Is the London 2012 logo an example of viral outsourcing?
Can you outsource to the public and get people to work for you for nothing? It’s one of the possibilities created by the interactive nature of Web 2.0, but why on earth would anyone do something for nothing? Kudos and respect are the most obvious motives; in much the same way as expensive software developers give their time and expertise for free to work within the open source community.
But I don’t think that software is the only type of service that can be outsourced to experts for free. Take a look at the furore kicking off at present over the logo for the 2012 London Olympic games. The branding company Wolff Olins has recently created a logo for the games that appears to be universally hated.
When it was unveiled on Monday this week, the detractors started an immediate hatchet job on the logo. Doctors appeared on television to talk about the risk to epilepsy suffers because of the bright flashing primary colours in the London logo. Some 85 per cent of the public voting on the BBC online news poll said they hated the design. Fewer than four per cent of BBC readers liked the new design. Even the Wall Street Journal turned over a whole page to describing the mess.
Personally I thought it was not bad.
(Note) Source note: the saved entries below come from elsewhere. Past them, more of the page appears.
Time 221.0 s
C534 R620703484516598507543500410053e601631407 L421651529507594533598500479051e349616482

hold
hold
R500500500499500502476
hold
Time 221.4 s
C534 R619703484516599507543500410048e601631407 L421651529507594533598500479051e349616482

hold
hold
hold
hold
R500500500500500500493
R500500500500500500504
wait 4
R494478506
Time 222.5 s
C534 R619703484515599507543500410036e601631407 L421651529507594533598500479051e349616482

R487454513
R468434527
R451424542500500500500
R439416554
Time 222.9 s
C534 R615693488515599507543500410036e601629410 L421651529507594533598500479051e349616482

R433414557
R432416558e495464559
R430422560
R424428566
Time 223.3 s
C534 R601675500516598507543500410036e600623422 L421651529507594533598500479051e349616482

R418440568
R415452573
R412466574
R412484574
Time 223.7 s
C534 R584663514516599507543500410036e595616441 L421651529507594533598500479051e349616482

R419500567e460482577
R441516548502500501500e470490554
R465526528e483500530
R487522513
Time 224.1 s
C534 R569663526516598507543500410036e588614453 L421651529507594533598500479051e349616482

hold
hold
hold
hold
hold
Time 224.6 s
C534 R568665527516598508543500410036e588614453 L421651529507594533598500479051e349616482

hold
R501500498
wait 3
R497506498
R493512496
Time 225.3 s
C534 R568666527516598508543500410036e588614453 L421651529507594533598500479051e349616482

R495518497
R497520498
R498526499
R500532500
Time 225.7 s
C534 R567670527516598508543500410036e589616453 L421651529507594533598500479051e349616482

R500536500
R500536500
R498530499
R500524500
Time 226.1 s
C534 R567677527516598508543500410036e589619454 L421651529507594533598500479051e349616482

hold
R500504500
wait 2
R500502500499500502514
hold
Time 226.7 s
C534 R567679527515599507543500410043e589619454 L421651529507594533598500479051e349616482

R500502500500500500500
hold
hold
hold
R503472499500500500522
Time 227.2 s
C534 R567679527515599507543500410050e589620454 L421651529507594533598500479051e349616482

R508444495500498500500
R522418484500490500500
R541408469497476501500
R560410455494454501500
But then again, I’ve got prints by Banksy hanging up in my living room at home. I think the designers did a good job of not pandering to the usual desire for a cute cartoon character (World Cup Willie anyone?).
But think about it for a moment: could it actually have been a deliberate ruse to get the public involved in designing a logo? Perhaps the largest ever outsourcing programme for a marketing project? Was the intention all along to annoy as many people as possible with a Tiswas-like logo, so that the public would then come up with dozens of great ideas, one of which might bubble to the surface as the best of the bunch. It’s viral marketing, but it also looks like outsourcing the marketing of the London Olympics to a lot of people who are working for nothing. What’s new?